Entro em casa sentindo-me física e emocionalmente exausto, agradecendo mentalmente por todos parecerem adormecidos.

Sento-me pesadamente em minha poltrona, escondendo o rosto entre as mãos, refletindo um pouco mais sobre tudo que se passara em minha residência e fora dela nas últimas horas.

Pressentira, desde que os vira chegar, que teria problemas tanto pelos comentários maldosos que de imediato começaram espalhar-se feito rastilho de pólvora, quanto pelo desejo manifesto, ainda na enfermaria, por Thomas Merlyn em cortejar minha filha. E também pelo evidente sentimento que ela nutria por ele. Estava explicito em seus olhos cada vez que o nome do rapaz era citado ou o vi mesmo que a distância.

Minha esposa já havia, semanas antes, alertando-me acerca do que julgava ser uma “aproximação indesejada” entre os dois quando serviu-nos em casa e que por isto vinha mantendo vigilância sobre eles.

Mesmo assim, quando da viagem de nosso filho, não hesitei em manda-lo junto com Caitlin e sua acompanhante a Central City despedir-se do irmão e fazer as benditas compras pedidas pela irmã para o casamento.

Minto, hesitei sim, mas não via escolha. Não poderia ausentar-me aquele dia posto que todos os funcionários do banco no qual trabalho estavam sob investigação (fato que jamais revelei a minha esposa) e igualmente não podia permitir uma jovem viajar unicamente em companhia do cocheiro e uma dama mesmo tratando-se de um percurso relativamente curto entre as duas cidades. Era demasiado arriscado e meus temores acabaram por confirmar-se quando não regressaram como esperado.

A partir daquele momento, só podia contar que o rapaz, estando ou não interessado em minha filha, conforme minha esposa suspeitava, mantivesse a palavra e a trouxesse em segurança para casa.

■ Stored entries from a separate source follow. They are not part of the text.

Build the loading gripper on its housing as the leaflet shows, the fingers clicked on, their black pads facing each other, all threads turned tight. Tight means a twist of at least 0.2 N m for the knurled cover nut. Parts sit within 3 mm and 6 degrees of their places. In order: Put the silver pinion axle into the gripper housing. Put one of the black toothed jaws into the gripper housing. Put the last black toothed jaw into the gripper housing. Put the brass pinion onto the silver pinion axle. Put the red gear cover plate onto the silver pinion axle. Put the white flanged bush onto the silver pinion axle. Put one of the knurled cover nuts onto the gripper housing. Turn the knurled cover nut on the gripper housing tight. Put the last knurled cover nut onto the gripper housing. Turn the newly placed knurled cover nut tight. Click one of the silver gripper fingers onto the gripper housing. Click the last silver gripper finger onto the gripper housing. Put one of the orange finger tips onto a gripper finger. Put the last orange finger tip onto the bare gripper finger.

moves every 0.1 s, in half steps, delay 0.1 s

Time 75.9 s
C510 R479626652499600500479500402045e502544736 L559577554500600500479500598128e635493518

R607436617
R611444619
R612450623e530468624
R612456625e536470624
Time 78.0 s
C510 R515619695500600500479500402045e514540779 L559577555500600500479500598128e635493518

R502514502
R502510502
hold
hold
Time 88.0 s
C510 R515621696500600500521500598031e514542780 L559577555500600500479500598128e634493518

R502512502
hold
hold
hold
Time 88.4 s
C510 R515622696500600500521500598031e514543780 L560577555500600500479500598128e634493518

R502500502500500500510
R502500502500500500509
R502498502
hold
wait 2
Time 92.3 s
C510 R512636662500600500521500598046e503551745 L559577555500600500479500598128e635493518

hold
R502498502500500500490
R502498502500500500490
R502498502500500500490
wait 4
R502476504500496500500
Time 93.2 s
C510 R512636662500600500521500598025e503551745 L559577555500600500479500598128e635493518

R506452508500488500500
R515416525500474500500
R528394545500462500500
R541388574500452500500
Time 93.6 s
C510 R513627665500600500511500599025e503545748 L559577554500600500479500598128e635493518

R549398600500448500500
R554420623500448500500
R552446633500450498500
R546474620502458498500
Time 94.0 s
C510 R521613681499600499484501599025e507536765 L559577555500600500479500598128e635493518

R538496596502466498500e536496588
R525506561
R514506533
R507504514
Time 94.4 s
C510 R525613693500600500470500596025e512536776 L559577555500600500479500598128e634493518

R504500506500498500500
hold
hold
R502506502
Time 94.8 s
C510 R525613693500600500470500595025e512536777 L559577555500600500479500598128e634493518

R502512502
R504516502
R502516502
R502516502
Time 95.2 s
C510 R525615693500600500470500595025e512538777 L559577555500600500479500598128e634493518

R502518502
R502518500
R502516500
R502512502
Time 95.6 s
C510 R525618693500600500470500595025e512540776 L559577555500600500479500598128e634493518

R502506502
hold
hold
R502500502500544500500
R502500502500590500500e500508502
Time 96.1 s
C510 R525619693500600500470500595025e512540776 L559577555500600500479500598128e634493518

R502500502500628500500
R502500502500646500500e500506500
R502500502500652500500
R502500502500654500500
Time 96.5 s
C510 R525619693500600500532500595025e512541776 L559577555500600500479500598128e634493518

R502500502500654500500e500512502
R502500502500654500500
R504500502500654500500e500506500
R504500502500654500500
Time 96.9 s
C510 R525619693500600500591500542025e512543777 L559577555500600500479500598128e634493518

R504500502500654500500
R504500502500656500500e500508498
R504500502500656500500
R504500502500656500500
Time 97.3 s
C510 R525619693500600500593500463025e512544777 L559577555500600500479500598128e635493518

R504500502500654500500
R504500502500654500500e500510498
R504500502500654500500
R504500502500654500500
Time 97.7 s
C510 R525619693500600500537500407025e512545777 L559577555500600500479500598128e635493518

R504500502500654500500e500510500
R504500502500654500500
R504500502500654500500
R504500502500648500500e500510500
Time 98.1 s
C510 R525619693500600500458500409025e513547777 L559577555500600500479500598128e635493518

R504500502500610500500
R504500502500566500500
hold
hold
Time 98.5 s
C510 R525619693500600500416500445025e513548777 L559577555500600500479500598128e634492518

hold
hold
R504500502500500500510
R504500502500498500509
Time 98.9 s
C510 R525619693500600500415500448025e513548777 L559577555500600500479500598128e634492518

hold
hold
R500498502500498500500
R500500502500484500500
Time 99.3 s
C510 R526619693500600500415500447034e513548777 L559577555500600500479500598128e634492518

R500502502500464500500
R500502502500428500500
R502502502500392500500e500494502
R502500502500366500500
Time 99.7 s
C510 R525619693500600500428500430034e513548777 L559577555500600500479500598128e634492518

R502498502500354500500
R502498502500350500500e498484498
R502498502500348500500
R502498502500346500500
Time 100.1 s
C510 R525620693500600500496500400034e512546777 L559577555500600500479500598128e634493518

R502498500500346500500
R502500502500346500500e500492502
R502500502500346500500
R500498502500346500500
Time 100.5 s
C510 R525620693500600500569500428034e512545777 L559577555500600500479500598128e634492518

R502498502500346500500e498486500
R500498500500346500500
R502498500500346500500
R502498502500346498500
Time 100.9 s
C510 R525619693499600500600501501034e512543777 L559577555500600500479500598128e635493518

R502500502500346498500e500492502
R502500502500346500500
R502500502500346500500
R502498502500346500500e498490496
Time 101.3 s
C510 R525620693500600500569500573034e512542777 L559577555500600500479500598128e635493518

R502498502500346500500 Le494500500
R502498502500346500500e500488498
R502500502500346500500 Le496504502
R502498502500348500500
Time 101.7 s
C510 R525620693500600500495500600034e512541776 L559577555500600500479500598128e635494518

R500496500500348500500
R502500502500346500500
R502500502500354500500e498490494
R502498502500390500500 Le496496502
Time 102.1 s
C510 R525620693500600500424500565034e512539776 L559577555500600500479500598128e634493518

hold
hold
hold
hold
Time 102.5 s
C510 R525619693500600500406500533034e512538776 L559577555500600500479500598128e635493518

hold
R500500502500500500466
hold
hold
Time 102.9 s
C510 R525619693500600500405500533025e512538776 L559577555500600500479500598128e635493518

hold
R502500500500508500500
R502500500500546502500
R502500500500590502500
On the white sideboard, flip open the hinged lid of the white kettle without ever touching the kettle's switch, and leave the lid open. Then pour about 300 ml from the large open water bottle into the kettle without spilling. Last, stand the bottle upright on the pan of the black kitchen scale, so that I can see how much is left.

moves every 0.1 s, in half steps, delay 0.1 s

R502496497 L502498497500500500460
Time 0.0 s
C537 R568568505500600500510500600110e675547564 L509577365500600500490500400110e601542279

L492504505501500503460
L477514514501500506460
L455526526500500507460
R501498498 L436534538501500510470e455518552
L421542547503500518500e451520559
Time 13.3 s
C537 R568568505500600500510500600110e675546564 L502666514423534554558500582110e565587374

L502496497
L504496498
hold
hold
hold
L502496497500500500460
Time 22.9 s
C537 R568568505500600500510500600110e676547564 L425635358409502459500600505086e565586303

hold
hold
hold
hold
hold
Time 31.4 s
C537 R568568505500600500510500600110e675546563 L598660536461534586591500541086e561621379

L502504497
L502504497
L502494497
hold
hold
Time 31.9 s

—E a trouxe Dom, isto não pode negar – digo a mim mesmo, levantando-me, indo servir-me de uma bebida – Só não foi capaz resistir a seus impulsos e desejos! – amarguro-me, sorvendo o liquido de um gole, o movimento na escadaria chamando-me atenção. Estreito os olhos na escuridão tentando divisar de quem tratava-se – Carla?? – chamo, o soluçar sentido indicando-me estar errado – Caitlin? – arrisco.

—Sou eu meu pai – Olivia responde, vindo abraçar-me, o choro desesperado deixando-me aflito.

—O que houve meu anjo? – pergunto, mantendo-a junto a mim.

—Perdoe-me por trazer-lhe mais más notícias meu pai, mas sinto que se não tomar uma providência imediata, Caitlin estará condenada a um futuro terrível!! – diz, fazendo-me retesar de pronto.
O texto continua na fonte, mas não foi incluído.